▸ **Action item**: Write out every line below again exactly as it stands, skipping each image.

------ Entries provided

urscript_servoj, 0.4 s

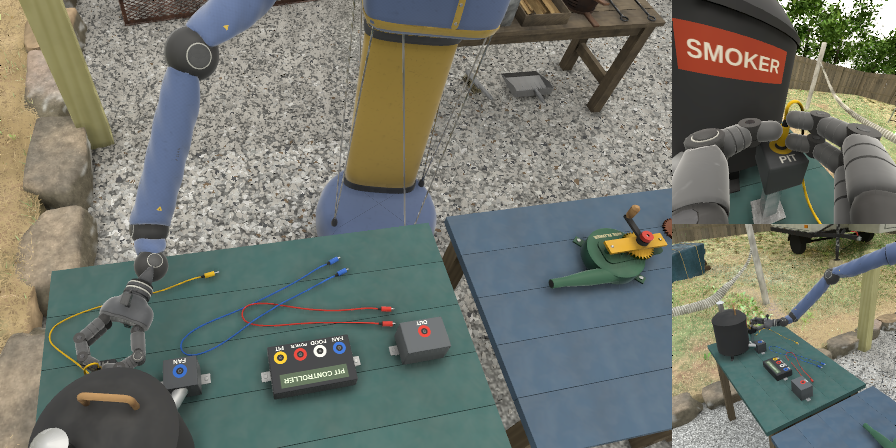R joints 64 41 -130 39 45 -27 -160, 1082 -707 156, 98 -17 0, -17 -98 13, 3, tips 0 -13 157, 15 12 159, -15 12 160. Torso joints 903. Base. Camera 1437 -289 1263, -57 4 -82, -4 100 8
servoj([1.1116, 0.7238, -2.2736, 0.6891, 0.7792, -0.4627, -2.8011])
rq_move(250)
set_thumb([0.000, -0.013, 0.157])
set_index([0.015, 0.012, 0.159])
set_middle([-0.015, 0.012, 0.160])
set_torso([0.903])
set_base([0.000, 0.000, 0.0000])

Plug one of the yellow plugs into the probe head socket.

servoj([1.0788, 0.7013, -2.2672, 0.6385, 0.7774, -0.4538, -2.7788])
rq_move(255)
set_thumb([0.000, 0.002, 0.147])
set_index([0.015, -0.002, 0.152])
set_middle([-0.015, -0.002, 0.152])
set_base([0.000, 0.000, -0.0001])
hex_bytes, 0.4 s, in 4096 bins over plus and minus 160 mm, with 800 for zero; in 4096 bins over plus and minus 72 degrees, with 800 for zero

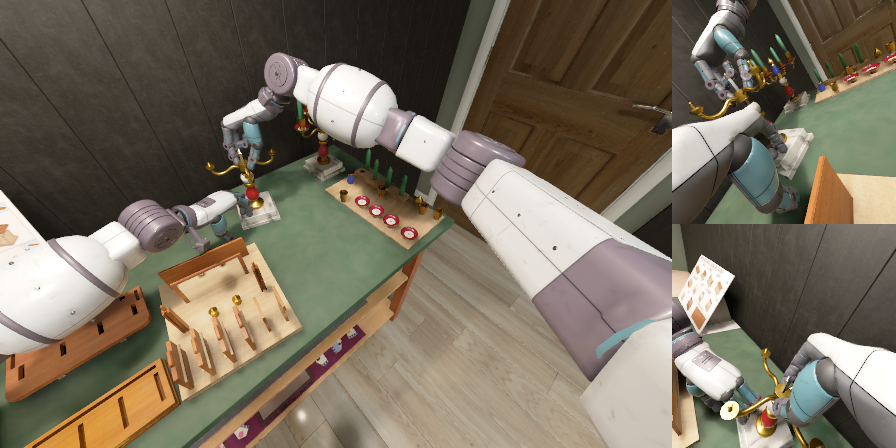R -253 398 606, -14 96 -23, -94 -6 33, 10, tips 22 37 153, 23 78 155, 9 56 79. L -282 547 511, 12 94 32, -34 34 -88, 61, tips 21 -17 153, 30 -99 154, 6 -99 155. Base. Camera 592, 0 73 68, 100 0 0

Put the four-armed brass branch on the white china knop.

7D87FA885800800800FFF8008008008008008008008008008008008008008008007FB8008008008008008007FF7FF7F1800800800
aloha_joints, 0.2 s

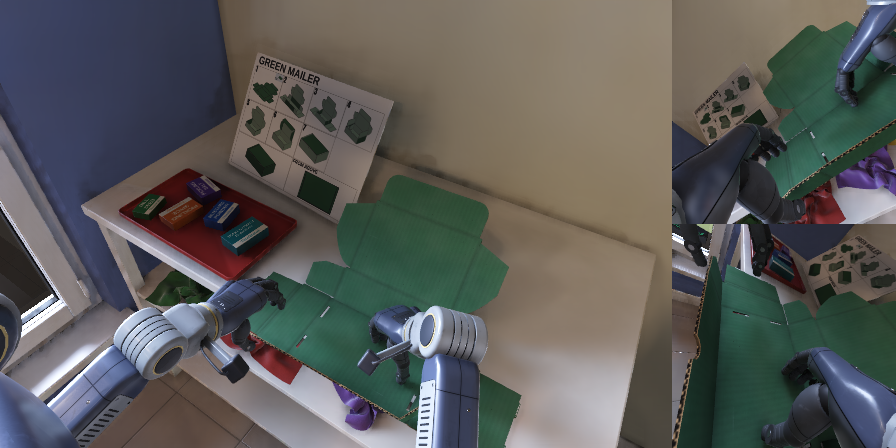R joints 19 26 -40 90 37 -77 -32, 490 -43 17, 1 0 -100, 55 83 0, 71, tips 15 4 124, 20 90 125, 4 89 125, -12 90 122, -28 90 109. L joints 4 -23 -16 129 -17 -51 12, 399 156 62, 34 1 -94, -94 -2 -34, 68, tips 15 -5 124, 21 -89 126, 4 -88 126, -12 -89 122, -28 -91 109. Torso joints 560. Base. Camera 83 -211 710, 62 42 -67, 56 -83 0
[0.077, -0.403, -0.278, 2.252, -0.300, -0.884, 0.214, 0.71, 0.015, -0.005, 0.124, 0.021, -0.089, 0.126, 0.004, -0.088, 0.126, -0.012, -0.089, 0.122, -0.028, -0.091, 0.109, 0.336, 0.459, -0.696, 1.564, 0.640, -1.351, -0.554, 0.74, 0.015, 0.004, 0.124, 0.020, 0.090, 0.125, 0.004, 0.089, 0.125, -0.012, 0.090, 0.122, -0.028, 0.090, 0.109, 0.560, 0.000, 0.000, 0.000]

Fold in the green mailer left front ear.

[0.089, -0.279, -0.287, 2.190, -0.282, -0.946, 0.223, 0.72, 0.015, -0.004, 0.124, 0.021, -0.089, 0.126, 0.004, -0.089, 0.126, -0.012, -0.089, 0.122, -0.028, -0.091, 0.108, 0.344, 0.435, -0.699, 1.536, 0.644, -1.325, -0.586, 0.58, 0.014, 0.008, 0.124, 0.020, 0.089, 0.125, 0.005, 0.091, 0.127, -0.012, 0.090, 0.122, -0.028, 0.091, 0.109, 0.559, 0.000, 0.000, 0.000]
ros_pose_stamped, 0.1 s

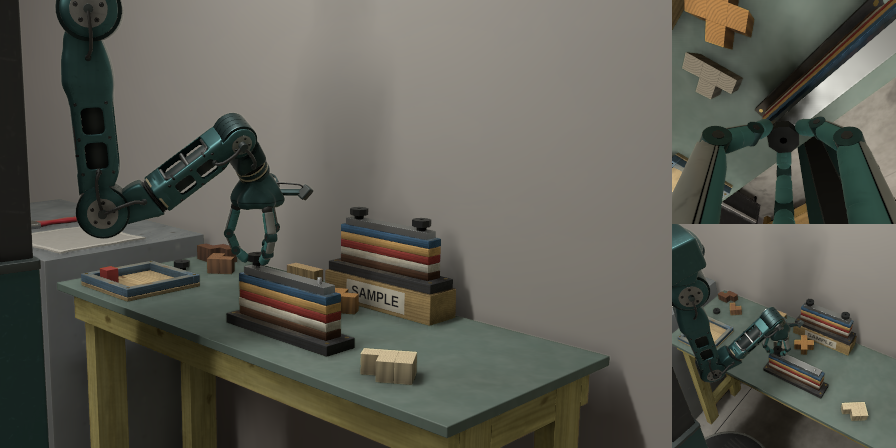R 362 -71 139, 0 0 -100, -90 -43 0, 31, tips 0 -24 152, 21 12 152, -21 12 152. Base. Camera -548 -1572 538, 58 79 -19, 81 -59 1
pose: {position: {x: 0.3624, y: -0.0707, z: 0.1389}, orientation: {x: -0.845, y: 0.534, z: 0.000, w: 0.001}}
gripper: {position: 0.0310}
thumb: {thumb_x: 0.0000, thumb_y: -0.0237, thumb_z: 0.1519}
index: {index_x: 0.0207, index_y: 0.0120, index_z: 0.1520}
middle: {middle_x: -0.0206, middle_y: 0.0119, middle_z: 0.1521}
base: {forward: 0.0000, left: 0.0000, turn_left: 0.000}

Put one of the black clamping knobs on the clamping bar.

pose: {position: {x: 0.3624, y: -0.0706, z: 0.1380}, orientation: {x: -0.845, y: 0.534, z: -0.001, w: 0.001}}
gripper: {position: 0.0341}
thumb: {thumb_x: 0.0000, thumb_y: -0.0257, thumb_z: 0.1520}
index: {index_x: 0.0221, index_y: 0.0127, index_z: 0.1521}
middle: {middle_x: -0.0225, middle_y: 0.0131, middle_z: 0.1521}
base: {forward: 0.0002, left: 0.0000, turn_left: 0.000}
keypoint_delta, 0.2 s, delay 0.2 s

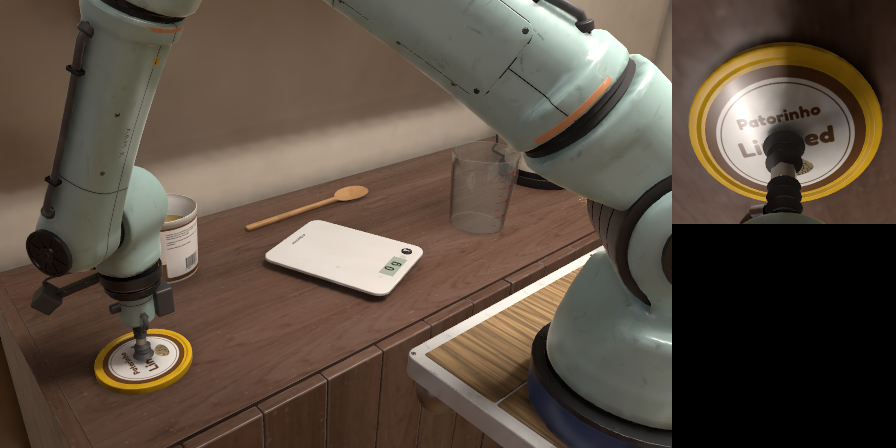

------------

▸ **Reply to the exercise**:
urscript_servoj, 0.4 s

R joints 64 41 -130 39 45 -27 -160, 1082 -707 156, 98 -17 0, -17 -98 13, 3, tips 0 -13 157, 15 12 159, -15 12 160. Torso joints 903. Base. Camera 1437 -289 1263, -57 4 -82, -4 100 8
servoj([1.1116, 0.7238, -2.2736, 0.6891, 0.7792, -0.4627, -2.8011])
rq_move(250)
set_thumb([0.000, -0.013, 0.157])
set_index([0.015, 0.012, 0.159])
set_middle([-0.015, 0.012, 0.160])
set_torso([0.903])
set_base([0.000, 0.000, 0.0000])

Plug one of the yellow plugs into the probe head socket.

servoj([1.0788, 0.7013, -2.2672, 0.6385, 0.7774, -0.4538, -2.7788])
rq_move(255)
set_thumb([0.000, 0.002, 0.147])
set_index([0.015, -0.002, 0.152])
set_middle([-0.015, -0.002, 0.152])
set_base([0.000, 0.000, -0.0001])
hex_bytes, 0.4 s, in 4096 bins over plus and minus 160 mm, with 800 for zero; in 4096 bins over plus and minus 72 degrees, with 800 for zero

R -253 398 606, -14 96 -23, -94 -6 33, 10, tips 22 37 153, 23 78 155, 9 56 79. L -282 547 511, 12 94 32, -34 34 -88, 61, tips 21 -17 153, 30 -99 154, 6 -99 155. Base. Camera 592, 0 73 68, 100 0 0

Put the four-armed brass branch on the white china knop.

7D87FA885800800800FFF8008008008008008008008008008008008008008008007FB8008008008008008007FF7FF7F1800800800
aloha_joints, 0.2 s

R joints 19 26 -40 90 37 -77 -32, 490 -43 17, 1 0 -100, 55 83 0, 71, tips 15 4 124, 20 90 125, 4 89 125, -12 90 122, -28 90 109. L joints 4 -23 -16 129 -17 -51 12, 399 156 62, 34 1 -94, -94 -2 -34, 68, tips 15 -5 124, 21 -89 126, 4 -88 126, -12 -89 122, -28 -91 109. Torso joints 560. Base. Camera 83 -211 710, 62 42 -67, 56 -83 0
[0.077, -0.403, -0.278, 2.252, -0.300, -0.884, 0.214, 0.71, 0.015, -0.005, 0.124, 0.021, -0.089, 0.126, 0.004, -0.088, 0.126, -0.012, -0.089, 0.122, -0.028, -0.091, 0.109, 0.336, 0.459, -0.696, 1.564, 0.640, -1.351, -0.554, 0.74, 0.015, 0.004, 0.124, 0.020, 0.090, 0.125, 0.004, 0.089, 0.125, -0.012, 0.090, 0.122, -0.028, 0.090, 0.109, 0.560, 0.000, 0.000, 0.000]

Fold in the green mailer left front ear.

[0.089, -0.279, -0.287, 2.190, -0.282, -0.946, 0.223, 0.72, 0.015, -0.004, 0.124, 0.021, -0.089, 0.126, 0.004, -0.089, 0.126, -0.012, -0.089, 0.122, -0.028, -0.091, 0.108, 0.344, 0.435, -0.699, 1.536, 0.644, -1.325, -0.586, 0.58, 0.014, 0.008, 0.124, 0.020, 0.089, 0.125, 0.005, 0.091, 0.127, -0.012, 0.090, 0.122, -0.028, 0.091, 0.109, 0.559, 0.000, 0.000, 0.000]
ros_pose_stamped, 0.1 s

R 362 -71 139, 0 0 -100, -90 -43 0, 31, tips 0 -24 152, 21 12 152, -21 12 152. Base. Camera -548 -1572 538, 58 79 -19, 81 -59 1
pose: {position: {x: 0.3624, y: -0.0707, z: 0.1389}, orientation: {x: -0.845, y: 0.534, z: 0.000, w: 0.001}}
gripper: {position: 0.0310}
thumb: {thumb_x: 0.0000, thumb_y: -0.0237, thumb_z: 0.1519}
index: {index_x: 0.0207, index_y: 0.0120, index_z: 0.1520}
middle: {middle_x: -0.0206, middle_y: 0.0119, middle_z: 0.1521}
base: {forward: 0.0000, left: 0.0000, turn_left: 0.000}

Put one of the black clamping knobs on the clamping bar.

pose: {position: {x: 0.3624, y: -0.0706, z: 0.1380}, orientation: {x: -0.845, y: 0.534, z: -0.001, w: 0.001}}
gripper: {position: 0.0341}
thumb: {thumb_x: 0.0000, thumb_y: -0.0257, thumb_z: 0.1520}
index: {index_x: 0.0221, index_y: 0.0127, index_z: 0.1521}
middle: {middle_x: -0.0225, middle_y: 0.0131, middle_z: 0.1521}
base: {forward: 0.0002, left: 0.0000, turn_left: 0.000}
keypoint_delta, 0.2 s, delay 0.2 s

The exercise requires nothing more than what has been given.